This study was conducted in the PE subject of a second-year compulsory education public school in the city of Valencia numbering 23 pupils, 12 girls and 11 boys. The school where the research was conducted is public and is located in the centre of the city of Valencia. The majority of the pupils are from Spanish-speaking families with an average socio-economic level, employed in the services sector or as freelance workers, according to the School’s Educational Project. The teacher is a 32-year-old male who has taught PE in different academic years and also in the Spanish Baccalaureate. He was also the tutor of one of the authors of the study who, over a two-month period, did his teacher training 22 hours a week participated at the school. During the observation period, and before the interviews were held, the student or trainee teacher informed and secured the consent of the families and the teacher by means of a letter. He also informed the school management and guidance department, who gave their approval following a small personal interview in the course of which the research procedures were explained.

Materials and Instruments

The ethnographic method uses a set of resources to compile and analyse the elements being studied, such as participant observation, interview and documentary analysis (Álvarez, 2008). For the purpose of data triangulation, in this study the information was collected by means of participant observation and semi-structured interviews, one with the teacher and seven with pupils from the group (four girls and three boys), selected on account of their role in the group or because they had been involved in certain situations of interest. This selection was performed firstly by means of convenience sampling, leveraging the predisposition of two girl pupils to participate in the research. These two initial interviews were followed by a snowball sampling selection strategy in which pupils mentioned and/or recommended by the previous interviewees were chosen with a view to obtaining access to participants who might otherwise be more difficult to identify through simple observation, albeit with an evident relationship with the object of study (Hammersley & Atkinson, 2001). Therefore, both data collection tools enable us to study certain elements from different standpoints and compare them from the perspective of the observer. 

Procedure 

The research was conducted during the first term of 2017, and involved the observation of a total number of 13 one-hour-long PE sessions (8 sessions of the Rugby tag teaching unit and 5 acrobatic gymnastics sessions). 

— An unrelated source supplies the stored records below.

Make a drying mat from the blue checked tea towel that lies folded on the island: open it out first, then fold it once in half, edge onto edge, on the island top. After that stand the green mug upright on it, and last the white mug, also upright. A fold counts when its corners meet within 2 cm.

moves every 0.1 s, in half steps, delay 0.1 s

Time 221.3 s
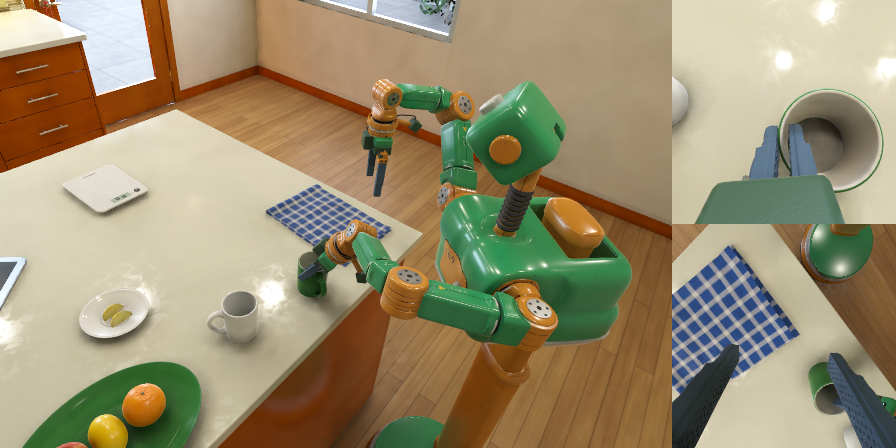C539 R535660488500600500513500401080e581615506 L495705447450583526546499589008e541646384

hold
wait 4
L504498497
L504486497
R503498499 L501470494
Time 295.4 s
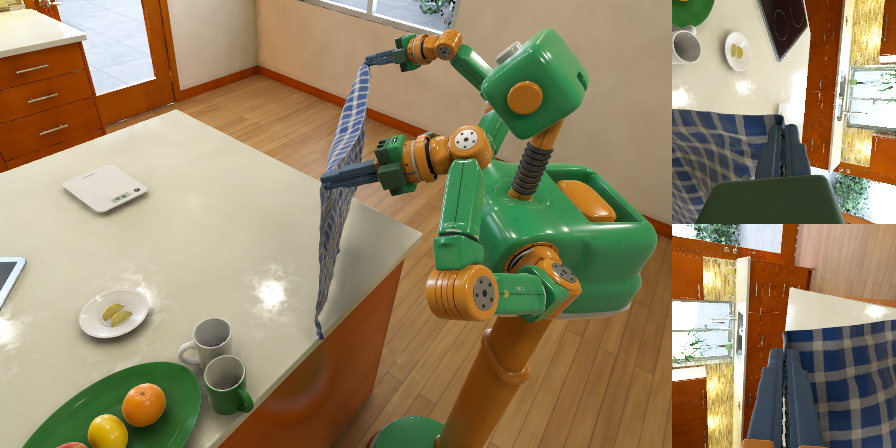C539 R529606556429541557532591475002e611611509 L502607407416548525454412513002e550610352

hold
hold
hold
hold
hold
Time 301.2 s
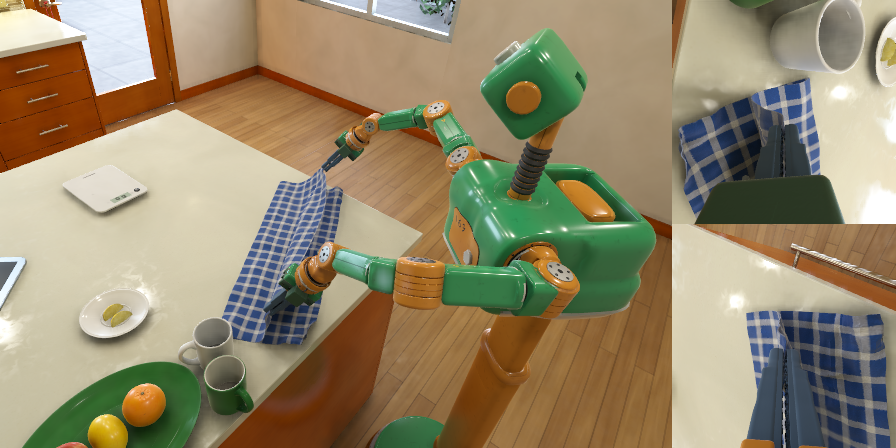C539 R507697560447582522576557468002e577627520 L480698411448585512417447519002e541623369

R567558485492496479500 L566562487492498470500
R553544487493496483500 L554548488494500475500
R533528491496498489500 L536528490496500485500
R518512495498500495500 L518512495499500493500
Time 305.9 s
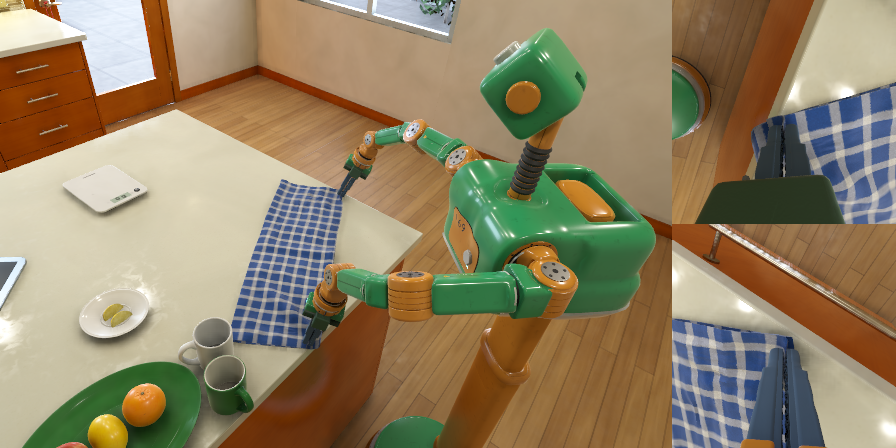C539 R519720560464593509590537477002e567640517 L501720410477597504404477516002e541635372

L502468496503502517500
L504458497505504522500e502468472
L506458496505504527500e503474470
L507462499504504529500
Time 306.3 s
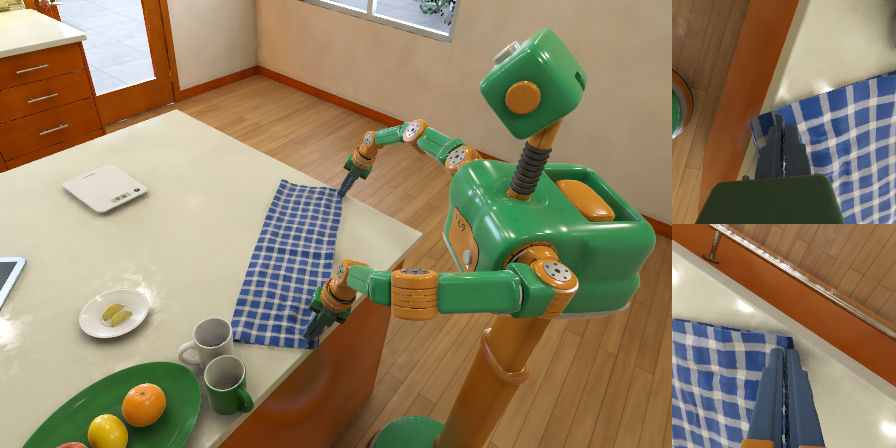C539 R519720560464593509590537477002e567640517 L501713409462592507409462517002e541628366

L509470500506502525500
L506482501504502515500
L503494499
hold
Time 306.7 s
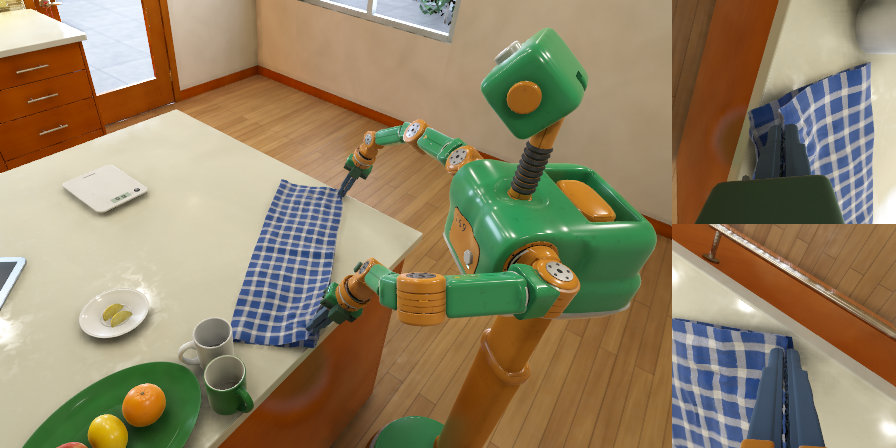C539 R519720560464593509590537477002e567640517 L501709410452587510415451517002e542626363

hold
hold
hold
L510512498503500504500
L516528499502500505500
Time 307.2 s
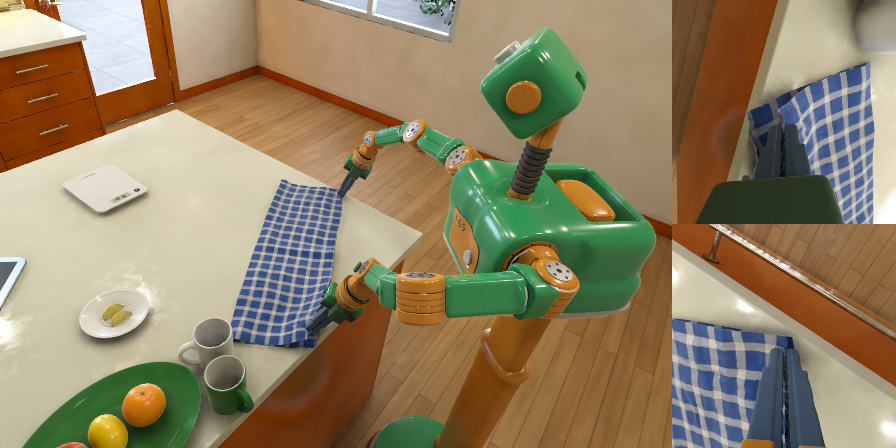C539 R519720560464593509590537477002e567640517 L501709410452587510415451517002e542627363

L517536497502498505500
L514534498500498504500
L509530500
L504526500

In methodological terms, the pupils learnt basic rugby skills and tactics based on pure global and global polarising attention practice strategies (Sánchez-Bañuelos, 1989) through a task setting-based command style (Mosston & Ashworth, 1993). In short, a style based on a classic session structure with scant pupil participation, as in the case described by Prat et al. (2019). This style took the form of different modified games intended from the outset to place the technical elements and the rules of the sport in a real-game situation context. The same strategies and styles were applied in acrobatic gymnastics, with an organisation based on pairs and groups of three for pupils to execute different figures in an ascending order of difficulty. The trainee teacher did the field work, taking on the role of observer-participant (Sparkes & Smith, 2014) during his work experience at the school or, in other words, through partial and sporadic participation. Throughout this observation period, the author used note-taking as a method for recording information, analysed chronologically and intelligibly. Elements such as class organisation, spontaneous pupil distribution, inter-group interactions and group-teacher interactions were used for note-taking purposes. Moreover, the semi-structured interviews were held in sessions agreed to in advance with the teacher to ensure that the absence of a given pupil would not disrupt the normal course of the classes as planned by the teacher. The interviews were held in a corner of the gym and were recorded on a mobile telephone over a variable time (between 26 and 42 minutes). The questions were based on predetermined categories taken from a bibliographic review performed in advance dealing with the scientific evidence of HC in PE: technocratic rationality, gender questions and questions of origin. Examples of the first category of questions are provided below, although some of them were modified in the course of the interview: “What is the purpose of PE? What role do you think PE plays in your education? In your opinion, which pupils in the class are best at PE and why?”.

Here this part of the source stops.